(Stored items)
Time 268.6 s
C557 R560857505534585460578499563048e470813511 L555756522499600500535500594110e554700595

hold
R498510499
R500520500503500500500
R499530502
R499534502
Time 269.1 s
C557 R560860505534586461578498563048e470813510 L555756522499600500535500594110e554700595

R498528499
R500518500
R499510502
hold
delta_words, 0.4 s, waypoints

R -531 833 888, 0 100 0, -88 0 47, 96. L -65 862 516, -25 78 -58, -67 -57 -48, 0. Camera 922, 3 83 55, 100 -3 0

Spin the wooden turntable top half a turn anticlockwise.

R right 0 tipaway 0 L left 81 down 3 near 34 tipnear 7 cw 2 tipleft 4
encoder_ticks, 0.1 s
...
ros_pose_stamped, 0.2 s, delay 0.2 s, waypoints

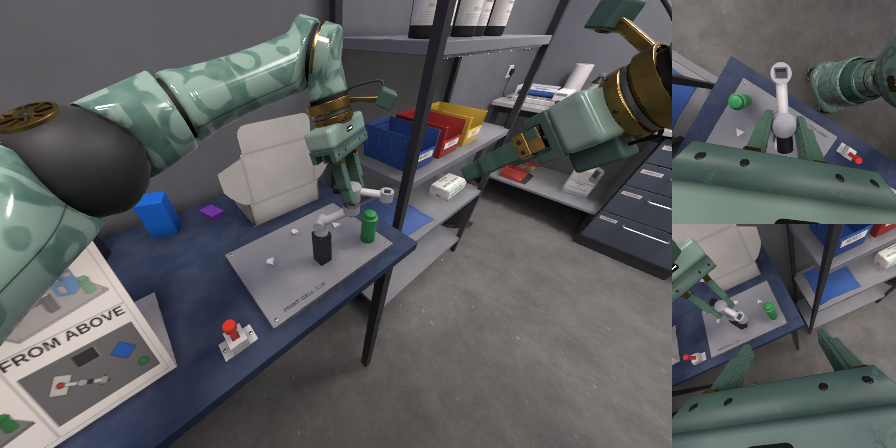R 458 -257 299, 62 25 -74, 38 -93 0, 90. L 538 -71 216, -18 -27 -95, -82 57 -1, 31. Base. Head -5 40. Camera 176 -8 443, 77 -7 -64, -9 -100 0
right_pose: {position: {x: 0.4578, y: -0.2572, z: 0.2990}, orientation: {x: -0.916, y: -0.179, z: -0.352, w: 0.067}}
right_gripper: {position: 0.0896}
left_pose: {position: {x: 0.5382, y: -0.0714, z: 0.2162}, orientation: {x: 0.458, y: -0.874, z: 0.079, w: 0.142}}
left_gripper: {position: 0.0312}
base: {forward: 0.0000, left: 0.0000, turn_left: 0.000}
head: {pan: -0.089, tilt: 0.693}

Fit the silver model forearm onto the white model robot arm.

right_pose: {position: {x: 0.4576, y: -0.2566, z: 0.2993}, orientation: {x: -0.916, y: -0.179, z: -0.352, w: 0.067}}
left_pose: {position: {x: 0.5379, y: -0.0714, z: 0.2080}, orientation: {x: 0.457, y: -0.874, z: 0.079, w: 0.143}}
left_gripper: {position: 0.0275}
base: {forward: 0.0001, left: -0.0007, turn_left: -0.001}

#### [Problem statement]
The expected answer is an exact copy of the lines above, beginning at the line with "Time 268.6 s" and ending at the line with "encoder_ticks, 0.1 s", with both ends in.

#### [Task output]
Time 268.6 s
C557 R560857505534585460578499563048e470813511 L555756522499600500535500594110e554700595

hold
R498510499
R500520500503500500500
R499530502
R499534502
Time 269.1 s
C557 R560860505534586461578498563048e470813510 L555756522499600500535500594110e554700595

R498528499
R500518500
R499510502
hold
delta_words, 0.4 s, waypoints

R -531 833 888, 0 100 0, -88 0 47, 96. L -65 862 516, -25 78 -58, -67 -57 -48, 0. Camera 922, 3 83 55, 100 -3 0

Spin the wooden turntable top half a turn anticlockwise.

R right 0 tipaway 0 L left 81 down 3 near 34 tipnear 7 cw 2 tipleft 4
encoder_ticks, 0.1 s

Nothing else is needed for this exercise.